Actual correlación de poderes que influyen en el sistema democrático
Como decía, lo que la realidad nos está demostrando es que la corrupción se produce en la confluencia de dos sistemas que se rigen por normas totalmente distintas y, en muchas ocasiones, incompatibles entre sí; al menos en el ámbito nacional (referido al conjunto de las administraciones de nuestro propio país), son los partidos políticos -consciente o inconscientemente- los que facilitan la transmisión de conductas corruptas hacia los poderes ejecutivo y, en menor medida, legislativo.

La inmensa mayoría de las tramas de corrupción que han salido a la luz durante estos últimos años han utilizado este sistema para llegar al corazón mismo del poder ejecutivo de ámbito autonómico y nacional; en el ámbito local, en cambio, se han utilizado indistintamente tanto esta vía indirecta para acceder al poder ejecutivo (alcaldes y concejales) como la directa (sin pasar por los partidos políticos).

La rígida estructura de los partidos políticos españoles, que, seguramente por razones históricas, han buscado más la estabilidad interna que la transparencia y la apertura hacia el exterior, ha permitido grandes concentraciones de poder en grupos muy reducidos de personas, que por lo general ejercían (y ejercen todavía) ese poder tanto hacia dentro del partido como hacia fuera (los presidentes o los secretarios generales de PP y de PSOE, respectivamente, han sido habitualmente los candidatos a presidentes o a alcaldes de sus respectivos partidos); al tratarse de grupos tan reducidos, el trasiego de cargos con duplicidad de funciones (en los partidos y en los poderes ejecutivo y legislativo) ha permitido que lo que podrían haber sido -recordemos que la financiación ilegal de los partidos políticos no es ni tan siquiera delito en nuestro país- simples ilícitos económicos de ámbito privado (entre una empresa y otra entidad privada) han acabado deviniendo en auténticos saqueos de las arcas públicas.

La red Gürtel, por ejemplo, empezó organizando actos electorales para el Partido Popular valenciano y acabó recibiendo contratos públicos de la misma Generalitat Valenciana, ampliando sus tentáculos de corrupción hasta Madrid; eso no hubiese sido posible si las mismas personas que contrataron para el PP los servicios de las empresas de la red corrupta no hubiesen sido al mismo tiempo diputados en el Congreso o en las Cortes Valencianas o consejeros y altos cargos de la propia Generalitat.

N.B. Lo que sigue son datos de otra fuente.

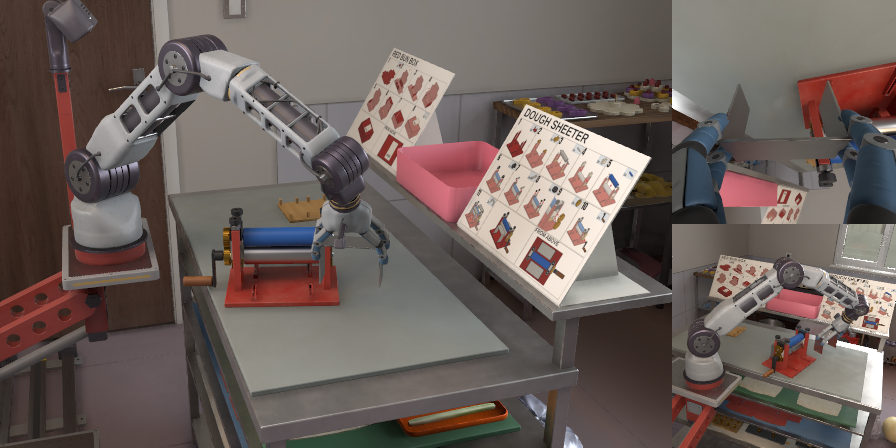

Esa concentración de poder en grupos reducidos de personas se traduce, una vez iniciadas las prácticas ilícitas, en una traba a la hora de denunciar los hechos y que éstos lleguen al poder judicial; por un lado, los funcionarios que puedan intuir la comisión de cualquier delito prefieren mirar hacia otra parte y conocer cuanto menos mejor de los asuntos turbios de sus superiores, a quienes saben capaces, con la aquiescencia de buena parte de la sociedad -que se fía antes de los suyos que de un funcionario vividor-, de apartarles de su puesto o incluso de arruinarles la vida si ponen trabas a las actuaciones corruptas. Y, por otra parte, la prensa silenciosa, que ha entrado -por necesidades económicas- en un círculo vicioso que ha llevado a la profesión a ser una de las peor valoradas: los grandes financiadores de los partidos políticos son a su vez los grandes financiadores -a través de la publicidad, principalmente- de las editoriales periodísticas, y morder a quien te da de comer es poco recomendable. Yo mismo he sido testigo de los silencios cómplices de accidentes laborales con resultado de muerte en empresas que financian a radios y periódicos locales: aquel accidente laboral nunca ocurrió. Si incidentes de esta gravedad son ocultados por la prensa, qué no ocultarán los medios cuando conozcan de algún pequeño delito de corrupción en el que esté implicada una empresa que les financia o algún político con influencias sobre dicha empresa (y aquí habría que incluir también a los propios partidos políticos como financiadores: pensemos por un momento qué puede hacer un medio sin los recursos de la Cadena SER ante el boicot del propio Partido Popular tras destapar esa emisora de radio varios asuntos turbios de sus dirigentes).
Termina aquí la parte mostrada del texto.